No, I’m asking because I read in various books that certain thinkers saw the world in what is considered a more pessimistic way: that life has no value, or at least not in the form we know it, but only, for example, through nirvanas. And from what I understand from other places, they did not necessarily think there were no moral values, nor were they Epicureans or atheists.
By contrast, religious thinkers, or at least Jewish ones, are usually presented as those who saw importance and sanctity in life as it is. Perhaps this can be compared to the fact that one may desecrate the Sabbath to save a life, even if that person will not manage to fulfill even one commandment.
And in that respect I asked how one can say that sanctity takes effect upon life itself, even apart from the direct connection to morality, which by its nature is deontological, but upon the object itself. I think the tefillin example can be compared to this—that there are people who would say sanctity rests upon them.

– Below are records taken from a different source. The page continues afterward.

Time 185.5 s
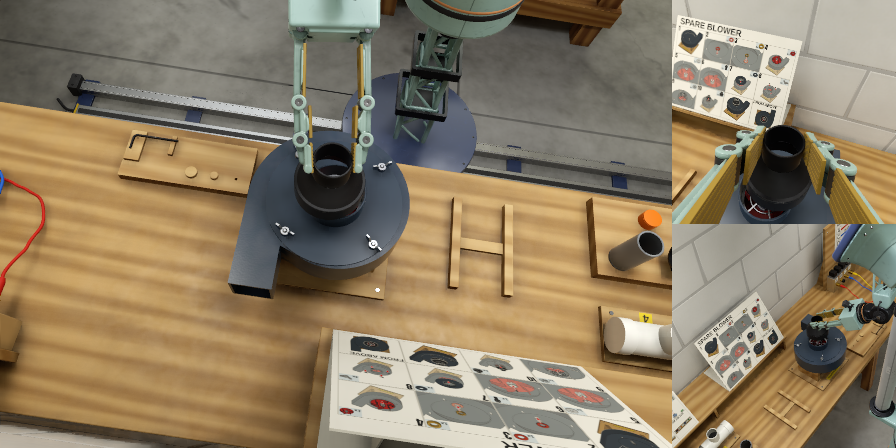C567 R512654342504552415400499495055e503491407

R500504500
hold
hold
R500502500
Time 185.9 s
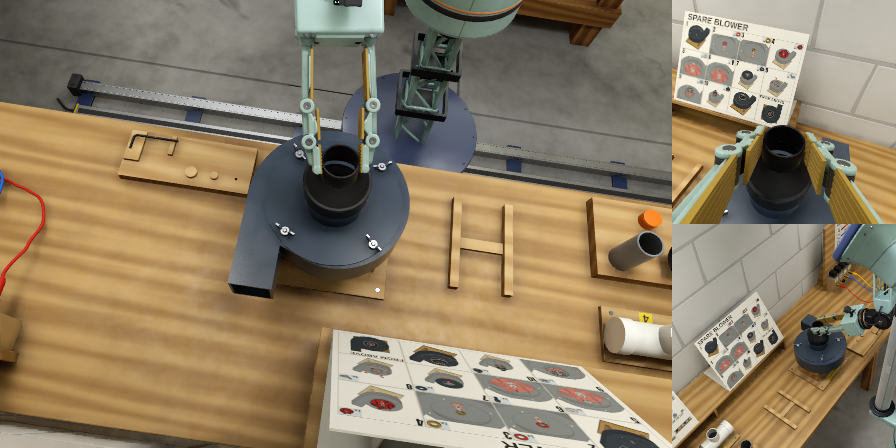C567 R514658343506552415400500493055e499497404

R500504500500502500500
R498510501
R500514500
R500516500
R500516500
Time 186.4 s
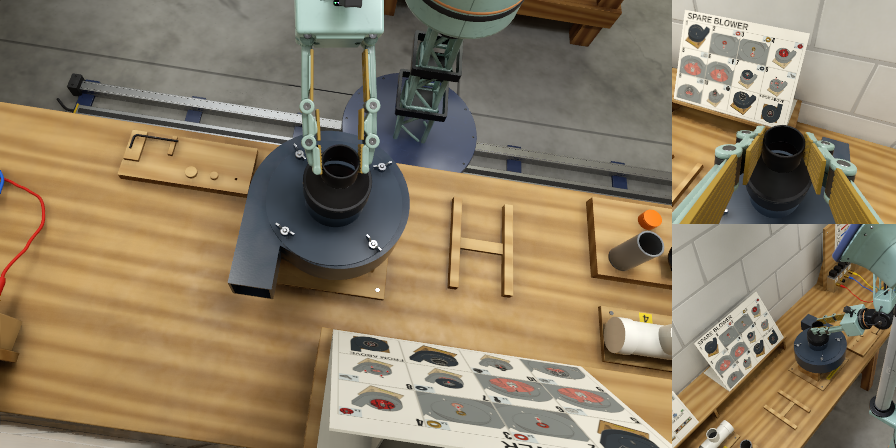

Hope it’s clearer now. I’m not talking about the ethical dimension of what ought to be.
If so, I understand you to be saying that claiming the table is big is a property (because it is a judgment relative to something else), but claiming the table has a length of 150 cm is part of its structure and definition.
To my mind the question is completely meaningless. What does this have to do with pessimism? If you’re talking about sanctity taking effect, that has no meaning beyond Jewish law. It’s not a moral question. There is no sanctity that takes effect on a human soul in any halakhic sense that I know of.
As for the table, I partly agree. It’s true that saying it is big is a judgment, but one can still see that as part of its own properties. Saying that it is important is something more detached from its essence. Size is a description (albeit subjective and relative) of the table, but saying that it is important does not describe the table at all. It judges it.
Sanctity in its halakhic sense was brought only to illustrate the idea. By pessimism I meant that a thinker may think there is no importance in life, or at least in the way we see it, and still accept that values exist.
If I understand correctly, you mean that size is a property connected to the characteristics of the table and therefore it describes it, but importance is directed toward the concept itself that contains the characteristics?
But if it is judging, then relative to what would that be?
I’ve completely lost you. I suggest we stop here.
Premise: In matter there is nothing important. For example, we don’t think it matters whether a stone exists or not, and we also don’t think it matters whether the rooster Cock-a-doodle-doo exists or is dead. So too there is no reason to think it matters whether so-and-so is alive or dead, or regarding the existence of the human species as a whole, just as with the existence of stones in general.
Claim: Our world is material.
Conclusion: The world has no importance.
Difficulty: People feel that there is importance in life, but such importance, as we have shown, cannot come into being.
Resolution: This is a psychological need that comes from the evolutionary tendency of the organism to survive.